Auch die Tochter ist skeptisch: „Da wird eher Käpt?n Blaubär Bundeskanzler, bevor Papa ein Popstar wird“, ist sie sich sicher. Eine Diätkur habe er für seine Karriere nicht nötig findet Frank.
„Ich bin nicht zu dick. Ich brauche Platz für meine inneren Werte“ meint er. Das Comeback komme „20 Kilo zu früh“, urteilt indes seine bessere Hälfte und kocht ihrem Mann weiter „Transparenzpudding“, nämlich Götterspeise.
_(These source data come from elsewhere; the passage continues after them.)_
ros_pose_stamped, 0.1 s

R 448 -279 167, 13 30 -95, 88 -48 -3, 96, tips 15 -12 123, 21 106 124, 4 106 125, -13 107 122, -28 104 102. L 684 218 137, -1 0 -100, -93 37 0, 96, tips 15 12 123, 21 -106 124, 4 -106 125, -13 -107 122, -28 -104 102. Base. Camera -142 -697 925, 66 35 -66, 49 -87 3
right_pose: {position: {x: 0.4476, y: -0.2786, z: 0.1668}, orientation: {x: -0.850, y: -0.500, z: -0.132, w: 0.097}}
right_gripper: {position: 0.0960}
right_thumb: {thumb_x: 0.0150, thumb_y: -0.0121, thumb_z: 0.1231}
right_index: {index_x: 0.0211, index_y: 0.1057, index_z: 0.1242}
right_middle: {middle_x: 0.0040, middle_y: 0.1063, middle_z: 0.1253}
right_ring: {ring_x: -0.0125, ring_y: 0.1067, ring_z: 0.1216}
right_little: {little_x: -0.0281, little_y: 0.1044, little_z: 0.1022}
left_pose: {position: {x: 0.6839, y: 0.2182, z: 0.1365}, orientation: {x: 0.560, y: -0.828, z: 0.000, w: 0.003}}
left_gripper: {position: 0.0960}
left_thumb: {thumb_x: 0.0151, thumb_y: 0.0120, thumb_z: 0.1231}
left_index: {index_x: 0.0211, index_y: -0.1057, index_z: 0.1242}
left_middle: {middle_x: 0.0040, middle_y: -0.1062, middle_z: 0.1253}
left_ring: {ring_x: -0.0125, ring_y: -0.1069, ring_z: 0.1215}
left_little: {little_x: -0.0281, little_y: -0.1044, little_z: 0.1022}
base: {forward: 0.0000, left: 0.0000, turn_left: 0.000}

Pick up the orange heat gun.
Der inzwischen von Bodo Käseberg zu Bob Cheesehill mutierte andere Glitterboy pimpt sein Gesicht mit Botox, was ihm ein Dauergrinsen sowie eine feuchte Aussprache beschert – sehr zum Gefallen des Publikums.
Ebenso viele Lacher hatte Coco Cabana, die immer eine leere Flasche im Kühlschrank hat, falls ein Gast einmal nichts trinken will und bei Fotoaufnahmen meist nur das Handy an hat. Als ihr einmal etwas durch den Kopf geht, meint Frau Rautenstengel, dass dies ja ein völlig neues Gefühl sein müsse.
Liebestoll und verdeckt
Ihr ganzes Temperament konnte auch Mira Bell (Diana Krantz) in ihrer Rolle als liebestolle verdeckte Ermittlerin zeigen. In weiteren Rollen spielte Axel Klimach den Dr. Richard Wurm, Florian Strätz gab den Viktor Winsel und Sabrina Buchinger spielte die Redakteurin Karla Kammara.
Annette Dorn führte Regie und war Souffleuse. Für Bühnenbau und Technik waren Benjamin Saal und Axel Neumeier zuständig. Die Bewirtung übernahm das Team TheatrHOH.